Reading and writing data to files¶
(c) 2021 Daniel Grose
Open and read the contents of a csv file line by line.¶
Import the csv library. This is certainly not the only library that could be used, but it is simple and robust for text files in a csv format.
import csv
If necessary, find out where your data files are stored using shell commands from within Jupyter
!pwd
/home/grosedj/Dropbox/lancaster-university/stor-i/courses/python/STOR-601/further-python/notebooks
Have a look at the file. This assumes you are using unix.
!head ./../data/csv-data-1.csv
100,2,3
200,4,1
300,6,7
400,2,3
So, three columns of integers - put each column into a list.
# open the file
with open('./../data/csv-data-1.csv',mode='r') as csv_file :
# create a reader - this allows a delimiter to be specified and used
csv_reader = csv.reader(csv_file, delimiter=',')
# do not know how many rows - so initialise some empty lists
C1 = []
C2 = []
C3 = []
# read each row of the file ...
for row in csv_reader :
# .. and put the data into the lists
C1.append(row[0])
C2.append(row[1])
C3.append(row[2])
# have a look
print(C1,C2,C3)
['100', '200', '300', '400'] ['2', '4', '6', '2'] ['3', '1', '7', '3']
Note - the data are strings !! Need to conver to appropriate type. For example …
C1 = [int(x) for x in C1]
C2 = [int(x) for x in C2]
C3 = [int(x) for x in C3]
print(C1,C2,C3)
[100, 200, 300, 400] [2, 4, 6, 2] [3, 1, 7, 3]
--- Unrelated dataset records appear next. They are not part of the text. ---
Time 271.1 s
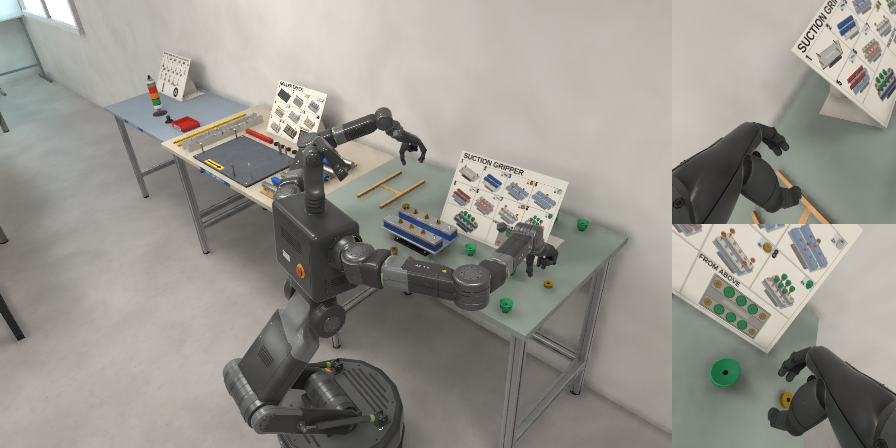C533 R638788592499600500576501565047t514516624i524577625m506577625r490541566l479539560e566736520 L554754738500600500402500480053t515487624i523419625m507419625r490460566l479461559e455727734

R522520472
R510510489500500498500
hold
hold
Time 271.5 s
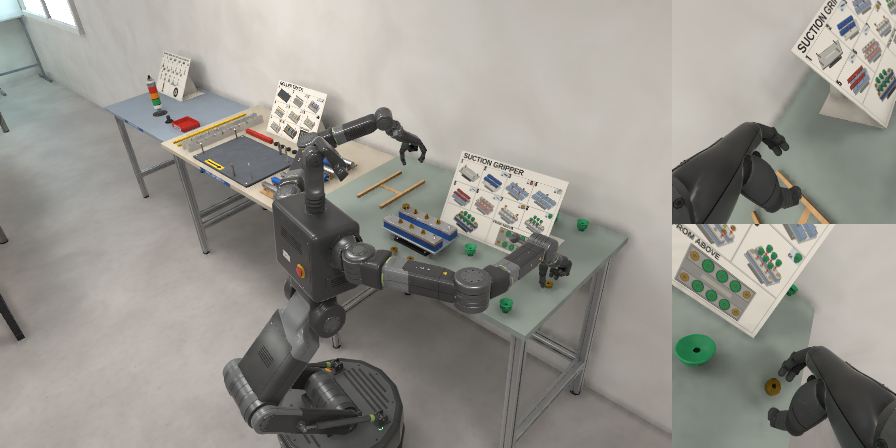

Writing a csv file a few lines at a time¶
with open('./../data/csv-out-file.csv', mode='w') as csv_out_file:
# csv_file_writer = csv.writer(csv_out_file, delimiter=',', quotechar='"', quoting=csv.QUOTE_MINIMAL)
csv_file_writer = csv.writer(csv_out_file, delimiter=',')
csv_file_writer.writerow([1,2,3,4])
csv_file_writer.writerow([5,6,7,8])
Reading a csv file a few lines at a time¶
csv_file = open('./../data/csv-data-1.csv','r')
csv_reader = csv.reader(csv_file, delimiter=',')
line = next(csv_reader)
print(line)
line = next(csv_reader)
print(line)
csv_file.close()
['100', '2', '3']
['200', '4', '1']
Exercise 1¶
Create a csv file containg three columns of data containing randoms. Write at least a hundred rows.
Exercise 2¶
Read the data from the file you created in exercise 1
Exercise 3¶
Read the first fifty rows of your file from exercise 1, writing the values to a new file as you proceed, but only if all values in the row are less than 0.8
Exercise 4¶
What is the purpose of the with statement ?
What is the purpose of the close method ?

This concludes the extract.